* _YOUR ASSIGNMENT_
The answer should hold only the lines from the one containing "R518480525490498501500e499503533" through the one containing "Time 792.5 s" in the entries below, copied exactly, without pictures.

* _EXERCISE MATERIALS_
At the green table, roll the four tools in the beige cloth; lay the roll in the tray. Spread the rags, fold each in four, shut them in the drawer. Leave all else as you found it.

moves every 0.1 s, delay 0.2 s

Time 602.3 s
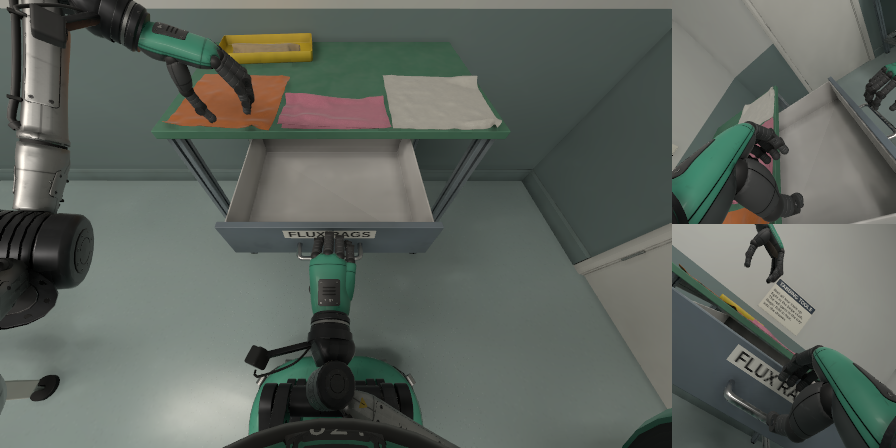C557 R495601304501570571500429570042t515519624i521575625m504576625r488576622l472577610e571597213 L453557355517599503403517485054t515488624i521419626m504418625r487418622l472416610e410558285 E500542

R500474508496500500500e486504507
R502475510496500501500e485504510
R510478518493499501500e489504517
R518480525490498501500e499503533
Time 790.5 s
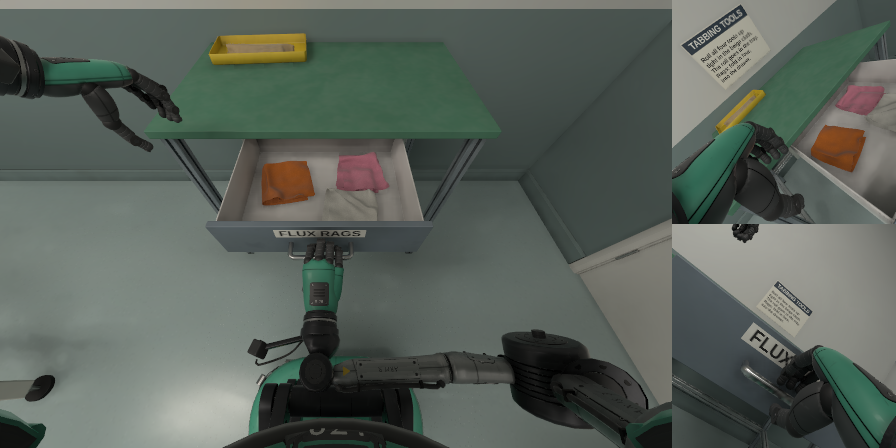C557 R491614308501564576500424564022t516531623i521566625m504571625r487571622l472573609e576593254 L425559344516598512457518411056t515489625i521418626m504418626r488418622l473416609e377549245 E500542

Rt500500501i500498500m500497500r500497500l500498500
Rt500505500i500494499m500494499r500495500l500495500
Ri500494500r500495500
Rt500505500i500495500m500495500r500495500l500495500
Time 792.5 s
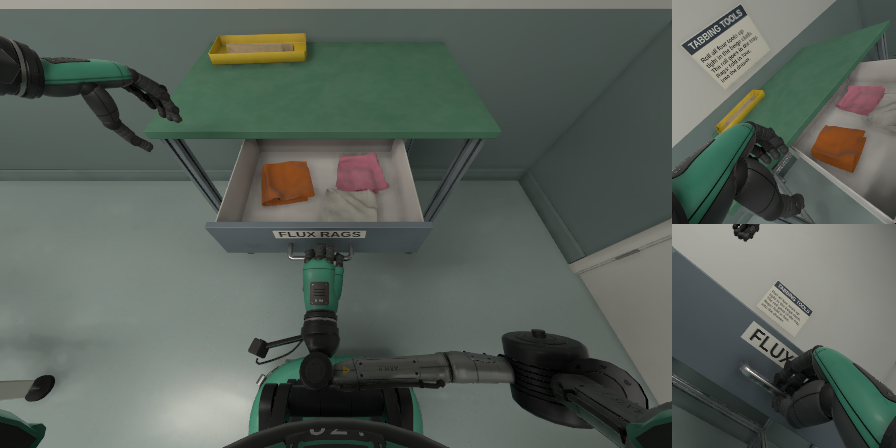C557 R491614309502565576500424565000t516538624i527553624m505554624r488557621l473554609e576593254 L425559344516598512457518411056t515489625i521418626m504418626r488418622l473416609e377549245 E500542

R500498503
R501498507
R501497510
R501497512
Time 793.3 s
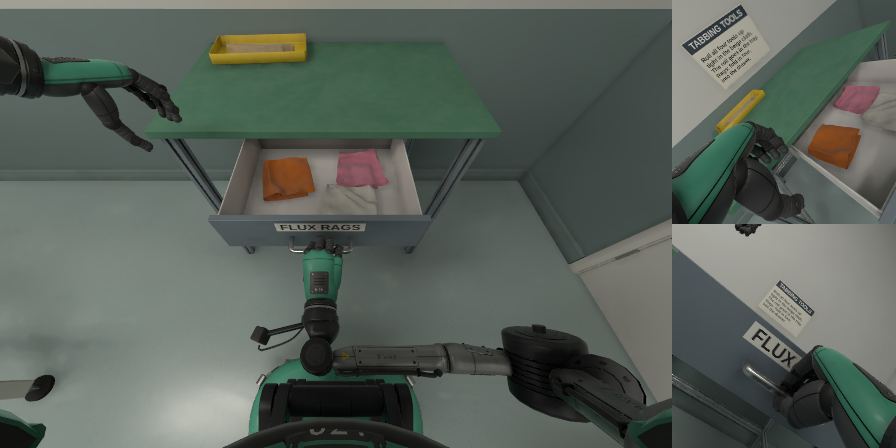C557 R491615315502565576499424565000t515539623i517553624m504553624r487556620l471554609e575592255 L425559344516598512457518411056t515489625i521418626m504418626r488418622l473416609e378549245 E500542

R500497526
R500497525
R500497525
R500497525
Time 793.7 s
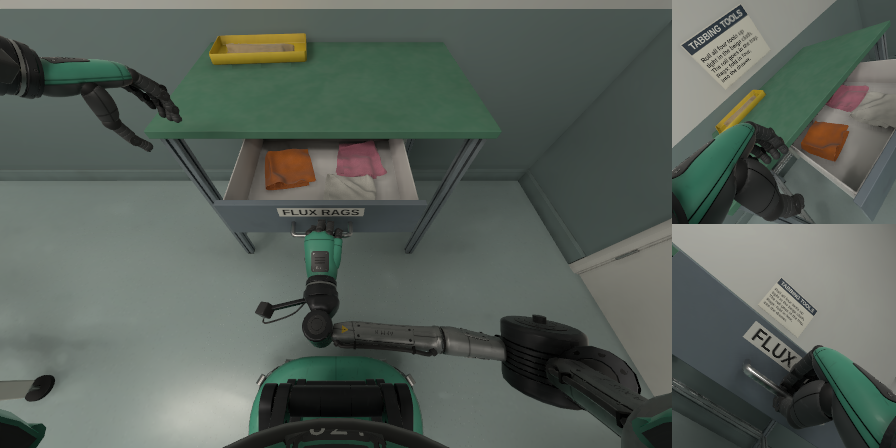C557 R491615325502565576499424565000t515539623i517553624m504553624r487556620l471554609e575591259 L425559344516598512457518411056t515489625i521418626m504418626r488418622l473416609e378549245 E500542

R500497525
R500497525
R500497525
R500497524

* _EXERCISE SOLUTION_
R518480525490498501500e499503533
Time 790.5 s
C557 R491614308501564576500424564022t516531623i521566625m504571625r487571622l472573609e576593254 L425559344516598512457518411056t515489625i521418626m504418626r488418622l473416609e377549245 E500542

Rt500500501i500498500m500497500r500497500l500498500
Rt500505500i500494499m500494499r500495500l500495500
Ri500494500r500495500
Rt500505500i500495500m500495500r500495500l500495500
Time 792.5 s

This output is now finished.